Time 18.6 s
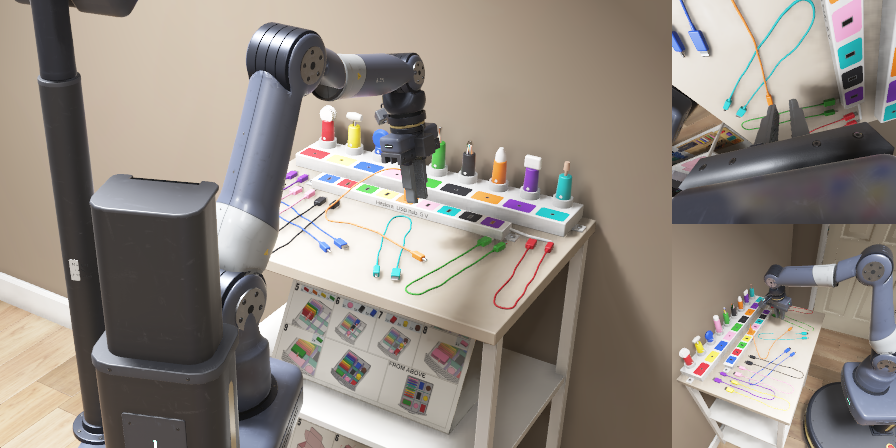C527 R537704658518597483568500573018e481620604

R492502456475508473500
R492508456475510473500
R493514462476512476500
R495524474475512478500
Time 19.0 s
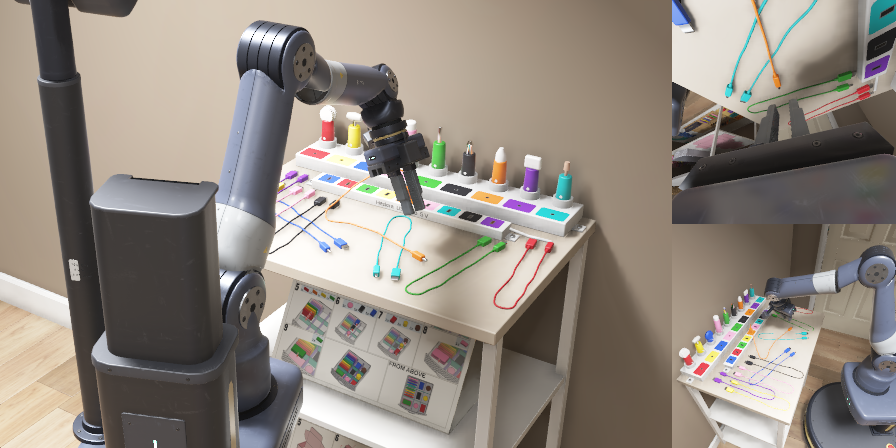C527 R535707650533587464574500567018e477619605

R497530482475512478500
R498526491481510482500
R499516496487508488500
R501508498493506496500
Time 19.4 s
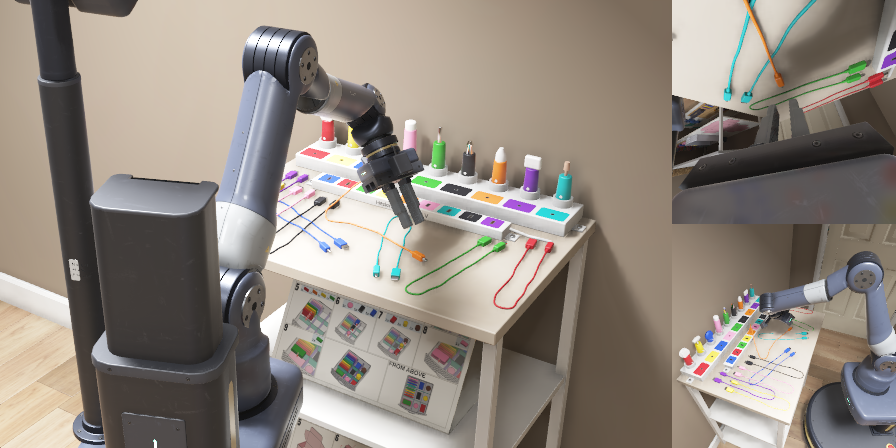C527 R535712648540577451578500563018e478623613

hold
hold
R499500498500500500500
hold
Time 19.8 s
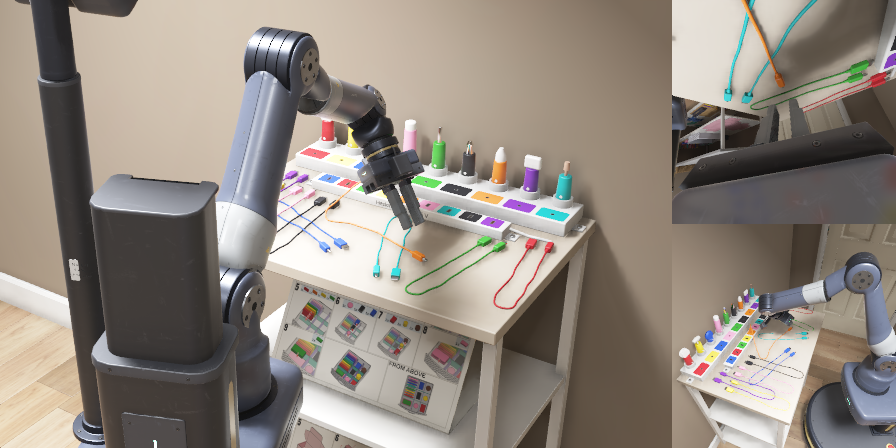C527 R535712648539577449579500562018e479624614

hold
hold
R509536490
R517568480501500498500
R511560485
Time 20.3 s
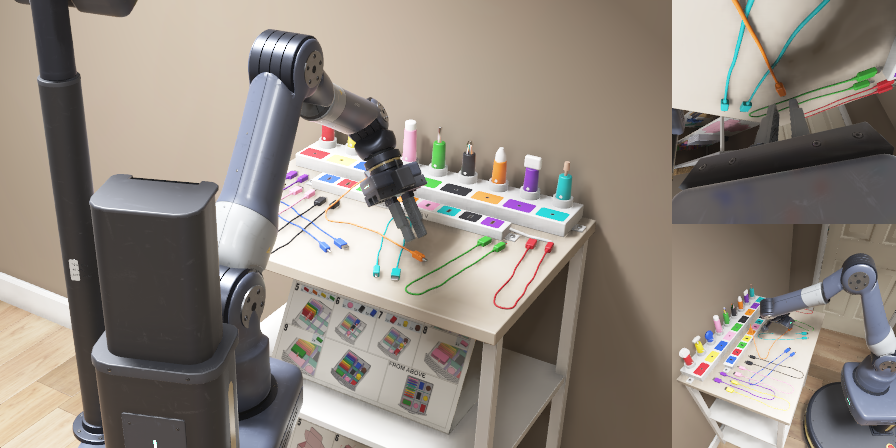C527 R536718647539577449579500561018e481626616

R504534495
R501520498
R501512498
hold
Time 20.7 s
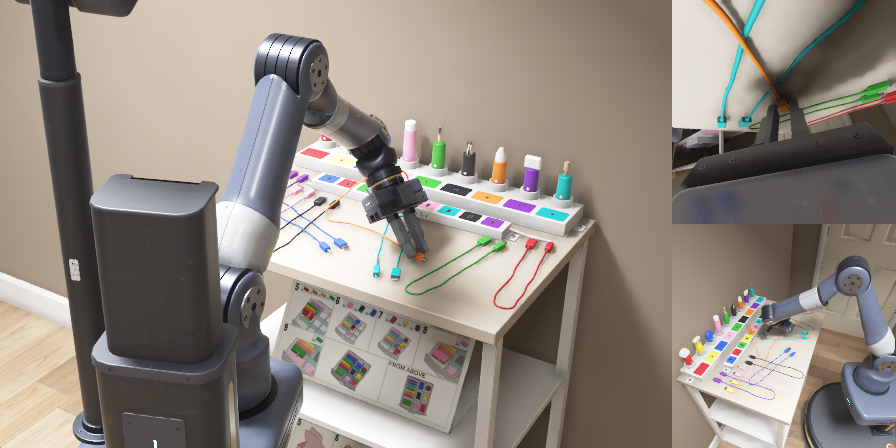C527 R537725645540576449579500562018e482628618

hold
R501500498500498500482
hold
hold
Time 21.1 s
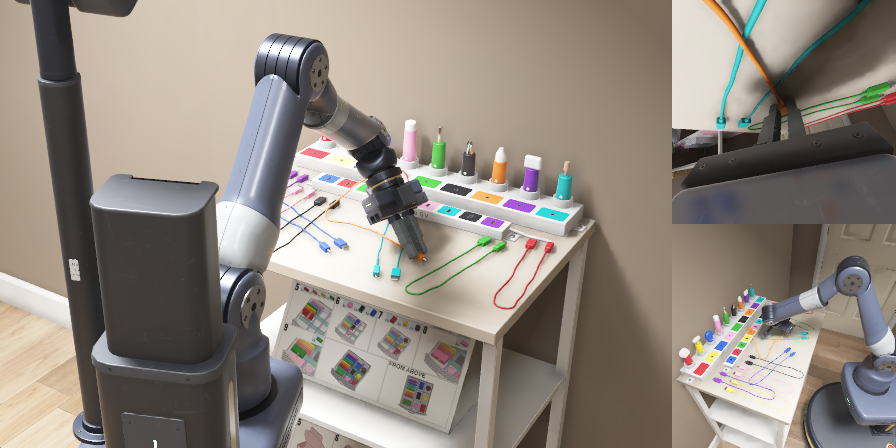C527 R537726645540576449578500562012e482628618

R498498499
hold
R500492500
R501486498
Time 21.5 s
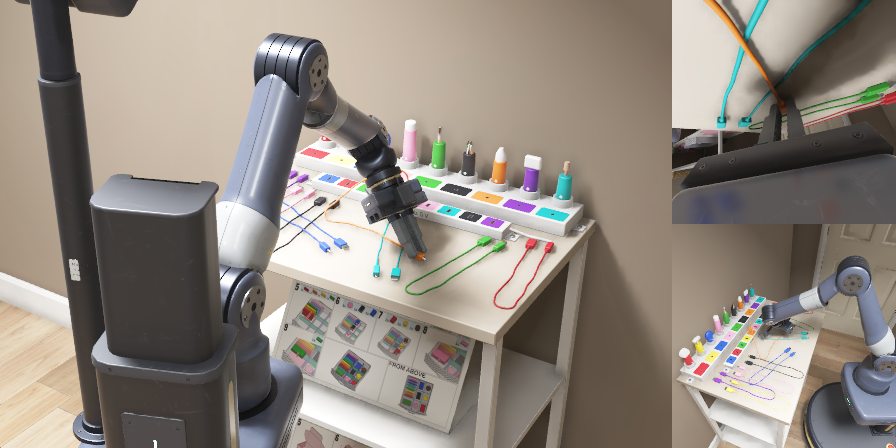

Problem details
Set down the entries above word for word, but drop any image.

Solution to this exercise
Time 18.6 s
C527 R537704658518597483568500573018e481620604

R492502456475508473500
R492508456475510473500
R493514462476512476500
R495524474475512478500
Time 19.0 s
C527 R535707650533587464574500567018e477619605

R497530482475512478500
R498526491481510482500
R499516496487508488500
R501508498493506496500
Time 19.4 s
C527 R535712648540577451578500563018e478623613

hold
hold
R499500498500500500500
hold
Time 19.8 s
C527 R535712648539577449579500562018e479624614

hold
hold
R509536490
R517568480501500498500
R511560485
Time 20.3 s
C527 R536718647539577449579500561018e481626616

R504534495
R501520498
R501512498
hold
Time 20.7 s
C527 R537725645540576449579500562018e482628618

hold
R501500498500498500482
hold
hold
Time 21.1 s
C527 R537726645540576449578500562012e482628618

R498498499
hold
R500492500
R501486498
Time 21.5 s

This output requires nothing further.